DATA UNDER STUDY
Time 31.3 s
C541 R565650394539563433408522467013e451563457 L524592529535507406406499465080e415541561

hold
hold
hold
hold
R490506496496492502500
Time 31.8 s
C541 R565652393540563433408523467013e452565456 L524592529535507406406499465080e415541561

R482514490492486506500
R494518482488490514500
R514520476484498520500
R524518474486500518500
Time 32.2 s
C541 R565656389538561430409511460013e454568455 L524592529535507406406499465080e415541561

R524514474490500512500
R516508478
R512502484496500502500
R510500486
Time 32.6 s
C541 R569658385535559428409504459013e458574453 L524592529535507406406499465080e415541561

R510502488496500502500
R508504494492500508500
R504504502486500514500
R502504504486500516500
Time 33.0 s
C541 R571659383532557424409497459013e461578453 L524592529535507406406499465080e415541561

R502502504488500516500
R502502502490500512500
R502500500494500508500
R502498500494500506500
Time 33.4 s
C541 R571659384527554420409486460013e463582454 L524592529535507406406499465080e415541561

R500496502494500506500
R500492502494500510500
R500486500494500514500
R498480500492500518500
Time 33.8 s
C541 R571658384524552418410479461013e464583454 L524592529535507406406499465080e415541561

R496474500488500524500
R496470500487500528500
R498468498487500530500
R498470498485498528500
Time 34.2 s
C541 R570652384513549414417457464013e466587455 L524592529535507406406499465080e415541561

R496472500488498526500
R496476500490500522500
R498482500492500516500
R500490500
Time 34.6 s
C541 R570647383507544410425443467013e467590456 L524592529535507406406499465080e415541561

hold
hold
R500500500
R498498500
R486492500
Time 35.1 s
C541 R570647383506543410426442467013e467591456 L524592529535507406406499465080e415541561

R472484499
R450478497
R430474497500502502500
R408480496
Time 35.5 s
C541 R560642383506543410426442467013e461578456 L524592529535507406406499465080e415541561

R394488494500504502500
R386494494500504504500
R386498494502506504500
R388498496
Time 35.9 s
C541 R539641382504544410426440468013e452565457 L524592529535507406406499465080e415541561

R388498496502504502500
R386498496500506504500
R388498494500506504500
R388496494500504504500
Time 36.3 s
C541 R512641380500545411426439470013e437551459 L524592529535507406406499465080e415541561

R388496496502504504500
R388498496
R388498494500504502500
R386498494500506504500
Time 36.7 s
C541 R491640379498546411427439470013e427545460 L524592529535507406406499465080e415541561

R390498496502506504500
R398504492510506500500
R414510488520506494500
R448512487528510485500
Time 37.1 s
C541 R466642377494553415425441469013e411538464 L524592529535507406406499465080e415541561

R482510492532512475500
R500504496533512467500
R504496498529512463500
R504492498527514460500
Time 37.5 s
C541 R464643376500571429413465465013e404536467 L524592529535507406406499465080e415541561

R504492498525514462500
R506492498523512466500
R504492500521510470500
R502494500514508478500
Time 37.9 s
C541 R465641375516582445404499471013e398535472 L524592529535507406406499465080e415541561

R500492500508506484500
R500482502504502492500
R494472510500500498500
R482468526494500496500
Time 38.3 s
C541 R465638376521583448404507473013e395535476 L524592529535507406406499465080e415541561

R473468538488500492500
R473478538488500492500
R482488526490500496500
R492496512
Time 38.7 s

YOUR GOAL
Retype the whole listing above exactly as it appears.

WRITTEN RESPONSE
Time 31.3 s
C541 R565650394539563433408522467013e451563457 L524592529535507406406499465080e415541561

hold
hold
hold
hold
R490506496496492502500
Time 31.8 s
C541 R565652393540563433408523467013e452565456 L524592529535507406406499465080e415541561

R482514490492486506500
R494518482488490514500
R514520476484498520500
R524518474486500518500
Time 32.2 s
C541 R565656389538561430409511460013e454568455 L524592529535507406406499465080e415541561

R524514474490500512500
R516508478
R512502484496500502500
R510500486
Time 32.6 s
C541 R569658385535559428409504459013e458574453 L524592529535507406406499465080e415541561

R510502488496500502500
R508504494492500508500
R504504502486500514500
R502504504486500516500
Time 33.0 s
C541 R571659383532557424409497459013e461578453 L524592529535507406406499465080e415541561

R502502504488500516500
R502502502490500512500
R502500500494500508500
R502498500494500506500
Time 33.4 s
C541 R571659384527554420409486460013e463582454 L524592529535507406406499465080e415541561

R500496502494500506500
R500492502494500510500
R500486500494500514500
R498480500492500518500
Time 33.8 s
C541 R571658384524552418410479461013e464583454 L524592529535507406406499465080e415541561

R496474500488500524500
R496470500487500528500
R498468498487500530500
R498470498485498528500
Time 34.2 s
C541 R570652384513549414417457464013e466587455 L524592529535507406406499465080e415541561

R496472500488498526500
R496476500490500522500
R498482500492500516500
R500490500
Time 34.6 s
C541 R570647383507544410425443467013e467590456 L524592529535507406406499465080e415541561

hold
hold
R500500500
R498498500
R486492500
Time 35.1 s
C541 R570647383506543410426442467013e467591456 L524592529535507406406499465080e415541561

R472484499
R450478497
R430474497500502502500
R408480496
Time 35.5 s
C541 R560642383506543410426442467013e461578456 L524592529535507406406499465080e415541561

R394488494500504502500
R386494494500504504500
R386498494502506504500
R388498496
Time 35.9 s
C541 R539641382504544410426440468013e452565457 L524592529535507406406499465080e415541561

R388498496502504502500
R386498496500506504500
R388498494500506504500
R388496494500504504500
Time 36.3 s
C541 R512641380500545411426439470013e437551459 L524592529535507406406499465080e415541561

R388496496502504504500
R388498496
R388498494500504502500
R386498494500506504500
Time 36.7 s
C541 R491640379498546411427439470013e427545460 L524592529535507406406499465080e415541561

R390498496502506504500
R398504492510506500500
R414510488520506494500
R448512487528510485500
Time 37.1 s
C541 R466642377494553415425441469013e411538464 L524592529535507406406499465080e415541561

R482510492532512475500
R500504496533512467500
R504496498529512463500
R504492498527514460500
Time 37.5 s
C541 R464643376500571429413465465013e404536467 L524592529535507406406499465080e415541561

R504492498525514462500
R506492498523512466500
R504492500521510470500
R502494500514508478500
Time 37.9 s
C541 R465641375516582445404499471013e398535472 L524592529535507406406499465080e415541561

R500492500508506484500
R500482502504502492500
R494472510500500498500
R482468526494500496500
Time 38.3 s
C541 R465638376521583448404507473013e395535476 L524592529535507406406499465080e415541561

R473468538488500492500
R473478538488500492500
R482488526490500496500
R492496512
Time 38.7 s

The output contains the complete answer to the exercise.